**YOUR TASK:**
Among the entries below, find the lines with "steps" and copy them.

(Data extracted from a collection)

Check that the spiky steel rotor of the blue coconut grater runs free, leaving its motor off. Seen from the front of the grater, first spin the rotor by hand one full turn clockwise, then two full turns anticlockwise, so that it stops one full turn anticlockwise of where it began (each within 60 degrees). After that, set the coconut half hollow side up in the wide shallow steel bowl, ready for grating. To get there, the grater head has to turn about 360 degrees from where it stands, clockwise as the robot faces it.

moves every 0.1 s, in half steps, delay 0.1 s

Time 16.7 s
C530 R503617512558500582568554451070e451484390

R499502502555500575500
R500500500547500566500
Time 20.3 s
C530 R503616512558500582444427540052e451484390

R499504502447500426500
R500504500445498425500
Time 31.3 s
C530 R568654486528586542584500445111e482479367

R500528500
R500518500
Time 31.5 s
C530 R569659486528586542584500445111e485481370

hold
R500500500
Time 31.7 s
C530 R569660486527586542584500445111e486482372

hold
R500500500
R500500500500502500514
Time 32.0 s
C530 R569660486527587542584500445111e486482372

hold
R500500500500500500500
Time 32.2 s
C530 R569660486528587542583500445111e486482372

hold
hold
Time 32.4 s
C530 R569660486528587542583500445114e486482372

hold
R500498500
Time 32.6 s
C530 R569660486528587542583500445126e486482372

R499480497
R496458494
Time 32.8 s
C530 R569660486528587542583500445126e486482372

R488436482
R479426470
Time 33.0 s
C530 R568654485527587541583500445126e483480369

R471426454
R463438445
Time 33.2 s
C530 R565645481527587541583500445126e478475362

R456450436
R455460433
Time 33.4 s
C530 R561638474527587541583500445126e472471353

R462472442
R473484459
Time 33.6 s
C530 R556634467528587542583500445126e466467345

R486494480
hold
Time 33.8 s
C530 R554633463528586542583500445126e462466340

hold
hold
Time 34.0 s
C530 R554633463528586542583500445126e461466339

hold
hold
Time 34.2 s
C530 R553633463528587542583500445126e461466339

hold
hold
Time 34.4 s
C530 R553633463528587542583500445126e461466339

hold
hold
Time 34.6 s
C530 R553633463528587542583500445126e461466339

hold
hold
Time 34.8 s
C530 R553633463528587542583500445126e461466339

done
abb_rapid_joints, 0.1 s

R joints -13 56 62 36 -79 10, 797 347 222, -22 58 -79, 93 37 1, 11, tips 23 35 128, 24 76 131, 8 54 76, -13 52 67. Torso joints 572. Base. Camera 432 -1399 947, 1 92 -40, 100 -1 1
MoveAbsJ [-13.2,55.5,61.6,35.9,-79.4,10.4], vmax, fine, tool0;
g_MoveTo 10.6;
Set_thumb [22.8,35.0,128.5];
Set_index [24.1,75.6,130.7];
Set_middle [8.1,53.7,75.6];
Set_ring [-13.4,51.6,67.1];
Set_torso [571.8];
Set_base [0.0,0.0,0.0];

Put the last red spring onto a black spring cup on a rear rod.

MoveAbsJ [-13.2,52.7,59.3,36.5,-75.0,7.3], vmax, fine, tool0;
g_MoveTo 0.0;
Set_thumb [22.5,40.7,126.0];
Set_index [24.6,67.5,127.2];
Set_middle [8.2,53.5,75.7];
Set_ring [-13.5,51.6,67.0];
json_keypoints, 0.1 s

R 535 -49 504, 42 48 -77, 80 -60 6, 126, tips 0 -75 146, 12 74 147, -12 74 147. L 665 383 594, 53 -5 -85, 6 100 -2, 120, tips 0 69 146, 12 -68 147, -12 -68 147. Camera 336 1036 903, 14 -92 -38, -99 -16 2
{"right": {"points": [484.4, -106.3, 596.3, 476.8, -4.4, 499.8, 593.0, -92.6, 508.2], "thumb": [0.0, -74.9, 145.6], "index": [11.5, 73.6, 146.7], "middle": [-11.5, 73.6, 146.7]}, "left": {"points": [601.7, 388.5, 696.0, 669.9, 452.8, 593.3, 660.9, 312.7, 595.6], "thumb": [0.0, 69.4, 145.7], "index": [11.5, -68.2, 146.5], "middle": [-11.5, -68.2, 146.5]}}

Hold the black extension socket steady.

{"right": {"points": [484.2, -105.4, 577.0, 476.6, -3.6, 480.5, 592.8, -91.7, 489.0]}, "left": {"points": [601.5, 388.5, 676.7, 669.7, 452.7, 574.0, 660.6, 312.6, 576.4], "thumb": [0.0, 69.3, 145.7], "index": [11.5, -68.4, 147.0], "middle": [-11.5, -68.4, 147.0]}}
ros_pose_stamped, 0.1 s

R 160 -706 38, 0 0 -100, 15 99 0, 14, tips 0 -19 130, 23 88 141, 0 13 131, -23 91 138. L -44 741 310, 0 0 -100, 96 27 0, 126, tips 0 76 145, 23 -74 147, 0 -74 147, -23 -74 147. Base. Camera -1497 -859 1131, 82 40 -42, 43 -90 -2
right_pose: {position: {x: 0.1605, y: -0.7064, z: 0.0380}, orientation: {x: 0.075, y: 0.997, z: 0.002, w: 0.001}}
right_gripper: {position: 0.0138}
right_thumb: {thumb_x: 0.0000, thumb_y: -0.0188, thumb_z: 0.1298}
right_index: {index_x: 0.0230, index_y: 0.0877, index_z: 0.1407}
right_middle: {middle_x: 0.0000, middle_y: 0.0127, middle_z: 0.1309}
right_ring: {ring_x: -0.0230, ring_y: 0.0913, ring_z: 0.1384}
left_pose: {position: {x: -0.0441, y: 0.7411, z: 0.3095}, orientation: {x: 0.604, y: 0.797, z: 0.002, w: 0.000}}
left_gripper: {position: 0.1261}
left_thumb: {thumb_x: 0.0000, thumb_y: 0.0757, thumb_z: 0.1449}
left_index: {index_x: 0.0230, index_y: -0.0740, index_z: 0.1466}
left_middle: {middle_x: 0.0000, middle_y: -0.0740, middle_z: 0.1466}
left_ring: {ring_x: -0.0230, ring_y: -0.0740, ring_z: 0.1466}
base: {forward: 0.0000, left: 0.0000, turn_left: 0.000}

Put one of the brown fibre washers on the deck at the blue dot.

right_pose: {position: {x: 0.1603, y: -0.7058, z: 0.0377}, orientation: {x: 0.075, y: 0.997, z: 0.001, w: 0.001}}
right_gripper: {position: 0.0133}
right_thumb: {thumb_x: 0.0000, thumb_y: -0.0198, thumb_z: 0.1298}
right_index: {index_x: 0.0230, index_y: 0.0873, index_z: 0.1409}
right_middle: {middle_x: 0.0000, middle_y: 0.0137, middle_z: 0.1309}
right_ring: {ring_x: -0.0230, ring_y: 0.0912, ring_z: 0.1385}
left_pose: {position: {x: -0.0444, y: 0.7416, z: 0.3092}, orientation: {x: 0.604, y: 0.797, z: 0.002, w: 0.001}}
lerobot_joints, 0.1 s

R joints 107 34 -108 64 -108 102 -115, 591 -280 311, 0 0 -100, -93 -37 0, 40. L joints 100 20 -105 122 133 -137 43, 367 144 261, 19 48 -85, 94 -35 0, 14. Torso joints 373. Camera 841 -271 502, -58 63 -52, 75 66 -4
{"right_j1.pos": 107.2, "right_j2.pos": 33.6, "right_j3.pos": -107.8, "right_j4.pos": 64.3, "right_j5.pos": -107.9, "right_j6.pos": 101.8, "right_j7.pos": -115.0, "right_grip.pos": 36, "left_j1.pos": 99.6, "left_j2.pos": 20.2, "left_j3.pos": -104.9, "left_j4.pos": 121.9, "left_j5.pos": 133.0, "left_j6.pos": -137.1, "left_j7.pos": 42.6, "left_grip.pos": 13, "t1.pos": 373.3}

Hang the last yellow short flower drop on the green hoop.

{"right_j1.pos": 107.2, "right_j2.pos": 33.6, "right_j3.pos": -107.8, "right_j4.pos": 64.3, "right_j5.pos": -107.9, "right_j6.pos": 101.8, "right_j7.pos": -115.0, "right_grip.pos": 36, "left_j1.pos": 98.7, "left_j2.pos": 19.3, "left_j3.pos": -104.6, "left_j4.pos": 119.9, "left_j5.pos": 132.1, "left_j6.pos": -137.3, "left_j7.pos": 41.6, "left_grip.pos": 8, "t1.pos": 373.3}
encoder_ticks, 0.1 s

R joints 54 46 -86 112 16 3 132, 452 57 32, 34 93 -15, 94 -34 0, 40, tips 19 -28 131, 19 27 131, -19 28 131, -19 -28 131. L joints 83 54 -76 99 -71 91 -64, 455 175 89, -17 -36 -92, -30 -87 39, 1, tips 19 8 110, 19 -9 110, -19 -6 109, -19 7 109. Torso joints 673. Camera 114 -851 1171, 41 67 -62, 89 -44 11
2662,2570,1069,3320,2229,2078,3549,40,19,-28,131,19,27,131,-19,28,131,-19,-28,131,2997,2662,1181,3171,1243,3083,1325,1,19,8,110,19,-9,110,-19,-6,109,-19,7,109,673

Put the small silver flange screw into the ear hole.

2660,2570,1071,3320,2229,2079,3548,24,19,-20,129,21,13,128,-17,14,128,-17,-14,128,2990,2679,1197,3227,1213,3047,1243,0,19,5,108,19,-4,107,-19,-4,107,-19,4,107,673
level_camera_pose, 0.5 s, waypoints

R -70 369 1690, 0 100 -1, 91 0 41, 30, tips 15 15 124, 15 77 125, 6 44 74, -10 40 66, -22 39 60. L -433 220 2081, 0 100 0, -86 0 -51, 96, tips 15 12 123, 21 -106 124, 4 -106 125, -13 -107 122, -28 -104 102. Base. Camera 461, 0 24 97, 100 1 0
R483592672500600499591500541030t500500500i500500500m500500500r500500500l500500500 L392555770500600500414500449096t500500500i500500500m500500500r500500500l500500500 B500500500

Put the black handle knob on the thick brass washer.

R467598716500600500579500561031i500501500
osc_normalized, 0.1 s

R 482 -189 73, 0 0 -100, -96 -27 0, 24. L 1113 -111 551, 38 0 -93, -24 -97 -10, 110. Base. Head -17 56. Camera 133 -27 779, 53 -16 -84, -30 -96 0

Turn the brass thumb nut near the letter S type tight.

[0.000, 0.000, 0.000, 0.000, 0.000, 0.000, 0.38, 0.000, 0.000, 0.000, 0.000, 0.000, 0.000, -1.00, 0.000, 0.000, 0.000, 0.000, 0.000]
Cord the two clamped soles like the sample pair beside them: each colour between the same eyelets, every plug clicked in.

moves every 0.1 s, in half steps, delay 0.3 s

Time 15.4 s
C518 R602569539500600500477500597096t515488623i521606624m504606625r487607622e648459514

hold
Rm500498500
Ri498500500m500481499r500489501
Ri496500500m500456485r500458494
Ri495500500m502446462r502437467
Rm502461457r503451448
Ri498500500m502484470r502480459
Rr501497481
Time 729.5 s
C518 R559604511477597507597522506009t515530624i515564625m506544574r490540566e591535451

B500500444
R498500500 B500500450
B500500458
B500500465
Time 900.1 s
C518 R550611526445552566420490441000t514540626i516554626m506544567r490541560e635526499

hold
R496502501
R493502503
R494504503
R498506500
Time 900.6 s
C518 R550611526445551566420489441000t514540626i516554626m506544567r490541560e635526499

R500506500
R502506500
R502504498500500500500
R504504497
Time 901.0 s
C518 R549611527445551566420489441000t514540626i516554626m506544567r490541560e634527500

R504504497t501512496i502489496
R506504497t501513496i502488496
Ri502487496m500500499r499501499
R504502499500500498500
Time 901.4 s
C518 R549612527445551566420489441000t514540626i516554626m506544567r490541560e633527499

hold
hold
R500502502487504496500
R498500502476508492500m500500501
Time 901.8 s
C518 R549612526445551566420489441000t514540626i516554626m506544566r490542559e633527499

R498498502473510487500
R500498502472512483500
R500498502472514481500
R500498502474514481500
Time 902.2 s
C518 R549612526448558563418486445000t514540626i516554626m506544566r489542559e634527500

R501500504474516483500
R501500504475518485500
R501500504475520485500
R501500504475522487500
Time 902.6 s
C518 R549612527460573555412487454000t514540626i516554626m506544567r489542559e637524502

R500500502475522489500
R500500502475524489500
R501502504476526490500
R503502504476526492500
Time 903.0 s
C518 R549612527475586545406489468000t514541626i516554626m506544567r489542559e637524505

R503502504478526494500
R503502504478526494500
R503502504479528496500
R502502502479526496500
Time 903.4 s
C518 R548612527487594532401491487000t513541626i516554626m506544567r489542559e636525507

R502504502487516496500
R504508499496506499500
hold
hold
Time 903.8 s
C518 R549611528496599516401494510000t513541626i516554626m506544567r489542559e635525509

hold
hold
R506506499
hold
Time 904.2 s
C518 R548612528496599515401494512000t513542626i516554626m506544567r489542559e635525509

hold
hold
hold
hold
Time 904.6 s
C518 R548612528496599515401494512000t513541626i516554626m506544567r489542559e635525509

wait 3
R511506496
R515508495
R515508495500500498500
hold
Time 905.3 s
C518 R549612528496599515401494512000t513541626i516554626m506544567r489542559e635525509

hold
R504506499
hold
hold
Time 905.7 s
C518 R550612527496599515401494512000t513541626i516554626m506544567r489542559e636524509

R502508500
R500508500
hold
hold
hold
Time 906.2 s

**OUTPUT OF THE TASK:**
moves every 0.1 s, in half steps, delay 0.1 s
moves every 0.1 s, in half steps, delay 0.3 s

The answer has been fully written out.